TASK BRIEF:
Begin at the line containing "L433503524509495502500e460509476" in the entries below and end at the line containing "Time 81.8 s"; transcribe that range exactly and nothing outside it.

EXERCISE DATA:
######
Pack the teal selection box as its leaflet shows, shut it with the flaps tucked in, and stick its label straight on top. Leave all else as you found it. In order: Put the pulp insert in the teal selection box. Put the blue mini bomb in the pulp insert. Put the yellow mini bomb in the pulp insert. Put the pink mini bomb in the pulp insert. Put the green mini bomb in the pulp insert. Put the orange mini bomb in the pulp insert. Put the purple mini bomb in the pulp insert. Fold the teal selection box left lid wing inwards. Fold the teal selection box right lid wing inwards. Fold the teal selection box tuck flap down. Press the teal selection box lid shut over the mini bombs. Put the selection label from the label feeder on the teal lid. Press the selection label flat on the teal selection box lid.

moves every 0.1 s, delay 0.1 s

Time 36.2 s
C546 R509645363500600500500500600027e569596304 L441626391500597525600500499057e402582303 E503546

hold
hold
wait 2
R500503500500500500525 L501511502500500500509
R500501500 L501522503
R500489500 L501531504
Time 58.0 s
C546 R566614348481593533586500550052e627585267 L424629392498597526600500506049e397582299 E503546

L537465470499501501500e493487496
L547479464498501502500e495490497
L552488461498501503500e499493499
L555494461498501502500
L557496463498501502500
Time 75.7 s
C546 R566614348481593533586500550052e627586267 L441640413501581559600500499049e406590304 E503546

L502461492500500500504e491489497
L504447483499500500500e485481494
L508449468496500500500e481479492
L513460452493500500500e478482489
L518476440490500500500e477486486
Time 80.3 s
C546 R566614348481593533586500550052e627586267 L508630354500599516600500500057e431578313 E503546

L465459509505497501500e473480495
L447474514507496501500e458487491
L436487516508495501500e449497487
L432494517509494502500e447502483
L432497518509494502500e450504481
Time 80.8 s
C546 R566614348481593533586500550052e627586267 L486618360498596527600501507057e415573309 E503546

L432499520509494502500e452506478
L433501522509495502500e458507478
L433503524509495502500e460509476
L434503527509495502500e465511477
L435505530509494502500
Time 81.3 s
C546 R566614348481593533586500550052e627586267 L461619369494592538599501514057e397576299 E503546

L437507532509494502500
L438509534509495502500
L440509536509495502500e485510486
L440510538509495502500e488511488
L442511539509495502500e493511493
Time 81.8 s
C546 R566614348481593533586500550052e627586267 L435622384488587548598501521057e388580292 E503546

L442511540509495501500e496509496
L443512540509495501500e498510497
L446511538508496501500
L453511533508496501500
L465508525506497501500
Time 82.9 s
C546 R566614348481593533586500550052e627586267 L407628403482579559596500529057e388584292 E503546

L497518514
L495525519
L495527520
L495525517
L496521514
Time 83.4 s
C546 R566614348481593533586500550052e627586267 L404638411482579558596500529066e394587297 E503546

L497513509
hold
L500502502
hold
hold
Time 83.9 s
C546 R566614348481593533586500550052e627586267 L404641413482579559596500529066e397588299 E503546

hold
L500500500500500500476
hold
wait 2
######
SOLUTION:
L433503524509495502500e460509476
L434503527509495502500e465511477
L435505530509494502500
Time 81.3 s
C546 R566614348481593533586500550052e627586267 L461619369494592538599501514057e397576299 E503546

L437507532509494502500
L438509534509495502500
L440509536509495502500e485510486
L440510538509495502500e488511488
L442511539509495502500e493511493
Time 81.8 s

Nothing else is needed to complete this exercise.